We started chemotherapy with weekly paclitaxel (11) and observed a favorable anti-tumor effect temporarily. However, the tumor regrew after the seventh cycle of administration, and he ultimately died of tumor progression.

Discussion

Based on the clinical course, we considered several differential diagnoses of his carcinomatous pleurisy, including recurrence of mandibular gingival carcinoma in the thoracic cavity, malignant pleural mesothelioma, primary lung cancer, carcinoma of unknown primary, and secondary carcinoma. The pleural tumors showed different morphological and IHC features from the previous oral carcinoma, denying the possibility of recurrence. Although this patient had a history of exposure to asbestos and pleural plaques, the IHC patterns were not consistent with malignant pleural mesothelioma. The vimentin expression indicated the possibility of a mesenchymal tumor, and the presence of CD34 expression, a typical marker of endothelial cells, ultimately resulted in the diagnosis of the pleural tumor as angiosarcoma. We therefore concluded that the angiosarcoma had been induced by RT in his left neck field and directly invaded the left thoracic cavity, resulting in the production of massive pleural effusion.

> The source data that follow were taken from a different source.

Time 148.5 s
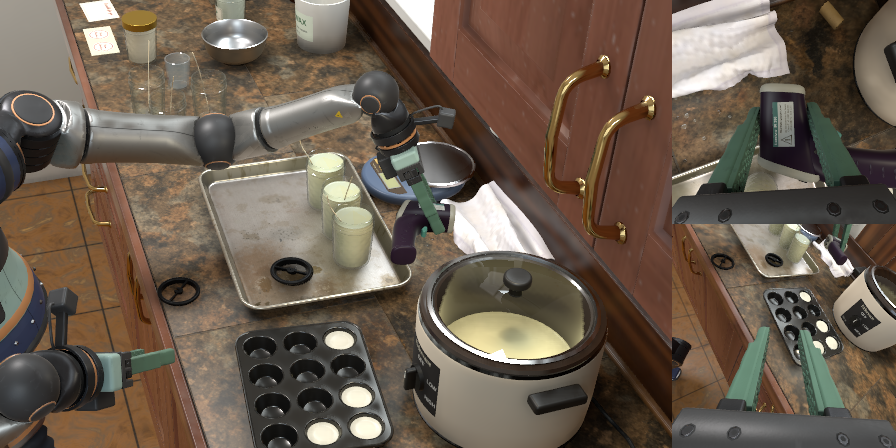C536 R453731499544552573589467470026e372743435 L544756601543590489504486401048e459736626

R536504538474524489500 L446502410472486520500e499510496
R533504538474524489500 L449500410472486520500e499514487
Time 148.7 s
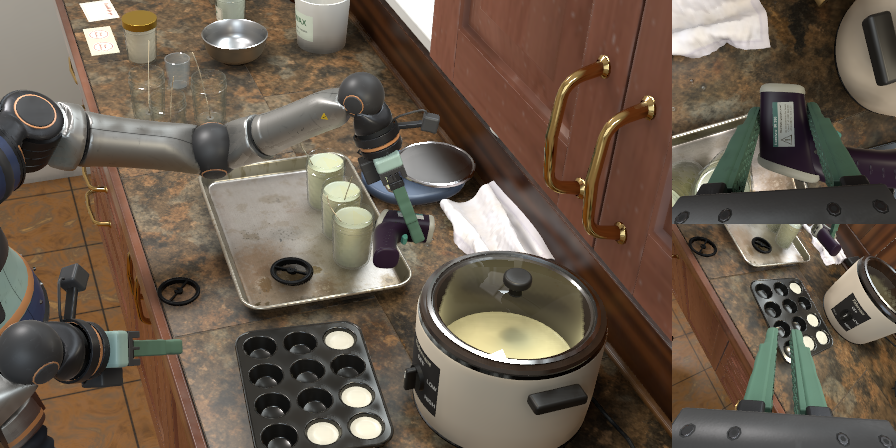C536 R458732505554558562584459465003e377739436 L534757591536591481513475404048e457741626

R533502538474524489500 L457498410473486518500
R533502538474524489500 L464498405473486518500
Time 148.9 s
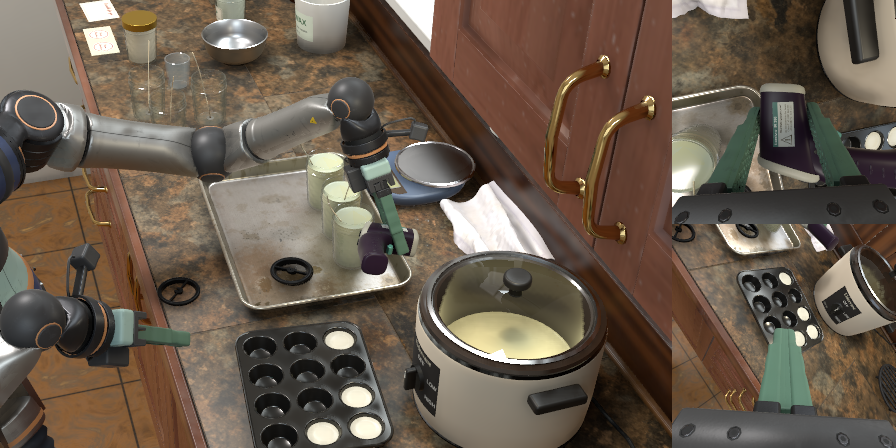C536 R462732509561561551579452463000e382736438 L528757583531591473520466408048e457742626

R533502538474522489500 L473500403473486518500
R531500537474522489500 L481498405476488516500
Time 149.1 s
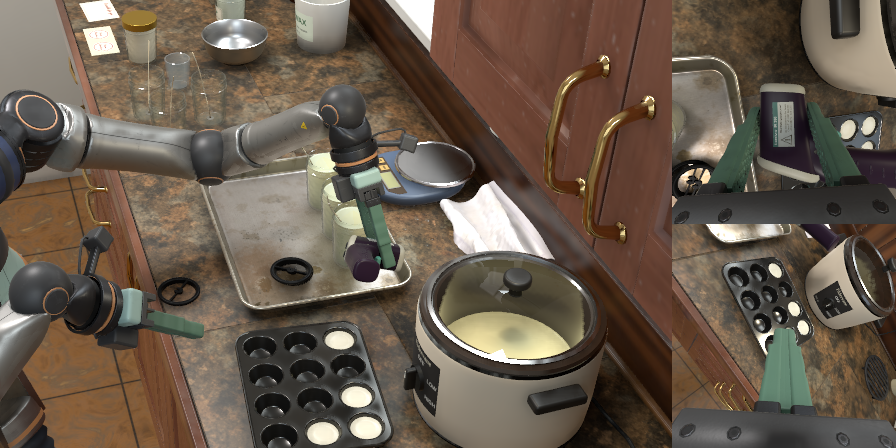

Only a few cases of angiosarcoma with the onset of pleural effusion have previously been reported (12-14); however, the angiosarcoma cells, primarily arose in pleura or hematogenously metastasized to the lung and thereafter produced the pleural effusion observed in these patients. To our knowledge, this is the first reported case of radiation-associated angiosarcoma in the neck field showing massive pleural effusion due to direct invasion to the thoracic cavity.

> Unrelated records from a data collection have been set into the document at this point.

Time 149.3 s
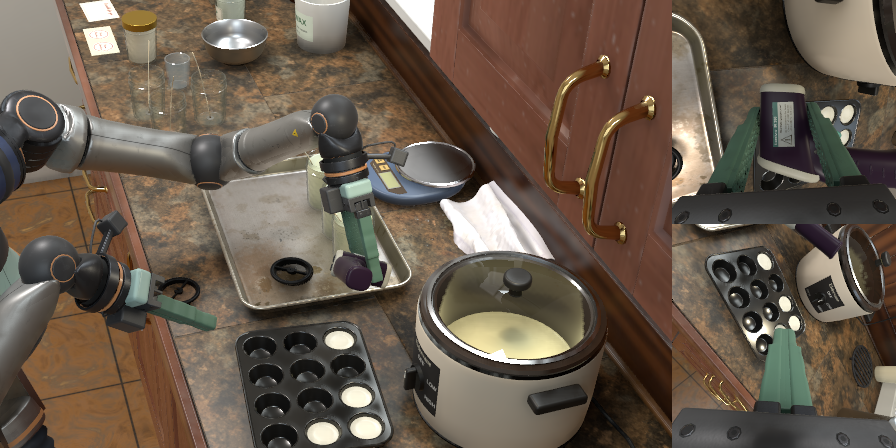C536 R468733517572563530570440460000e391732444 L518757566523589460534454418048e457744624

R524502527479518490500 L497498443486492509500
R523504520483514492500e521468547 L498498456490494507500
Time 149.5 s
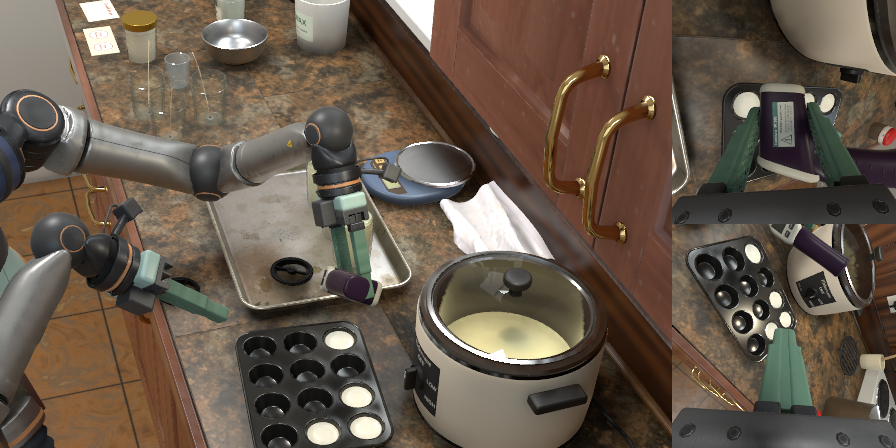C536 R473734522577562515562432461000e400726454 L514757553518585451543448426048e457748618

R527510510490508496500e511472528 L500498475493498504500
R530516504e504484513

In addition to this case, the utility of a thoracoscopic pleural biopsy has been reported for the diagnosis of carcinomatous pleurisy induced by angiosarcoma (13-15). Along with thoracoscopy, an alternative diagnostic approach needs to be established for patients who are unable to undergo surgery, such as elderly patients. Cell-block ICC is considered useful for diagnosing malignant pleural effusion, especially for patients in whom a conventional cytology examination does not result in a definitive diagnosis (15), and is widely used in clinics for patients suspected of having mesothelioma or lung cancer. One report previously showed the utility of cell-block ICC to diagnose the malignant pleural effusion caused by angiosarcoma (16), and other reports showed that ICC with fine-needle aspiration specimens resulted in a definitive diagnosis of angiosarcoma (17-19). In the present case, we retrospectively performed cell-block ICC and obtained consistent results (Fig. 5E), indicating that cell-block ICC has potential utility for diagnosing angiosarcoma and should be performed proactively.

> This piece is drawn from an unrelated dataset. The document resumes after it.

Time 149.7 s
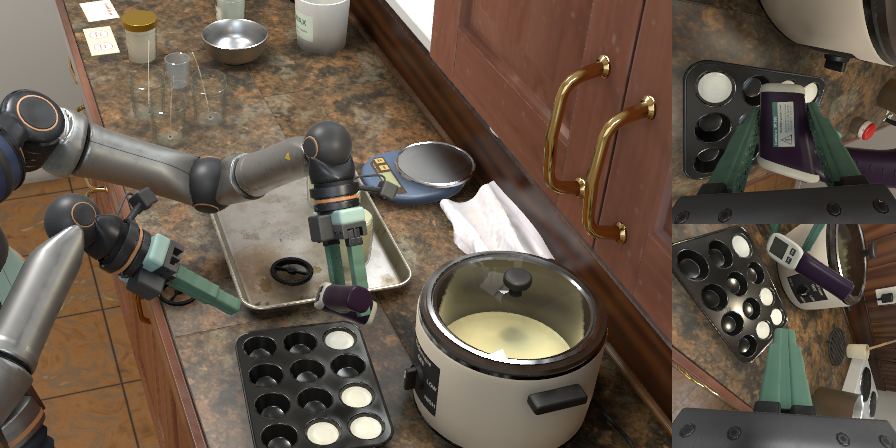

Recently, anti-angiogenic regents, such as pazopanib, a small-molecule compound that inhibits multiple tyrosine kinases, including vascular endothelial growth factor receptor 2 (VEGFR-2), and bevacizumab, a monoclonal antibody for VEGF, showed partial clinical benefit for angiosarcoma (20-22). Although we were unable to treat this patient with pazopanib because of the bleeding tendency, these agents are expected to improve the prognosis of angiosarcoma, especially for patients with pleural effusion.

Conclusion

In summary, we experienced a rare case of radiation-associated angiosarcoma that developed with massive pleural effusion. It arose in his neck field after multimodality therapies against mandibular gingival carcinoma and directly invaded the thoracic cavity. Cell block ICC as well as a thoracoscopic pleural biopsy are considered useful for making such a diagnosis. This case highlights the importance of considering the possibility of radiation-associated secondary cancer in cases with a history of RT.

The authors state that they have no Conflict of Interest (COI).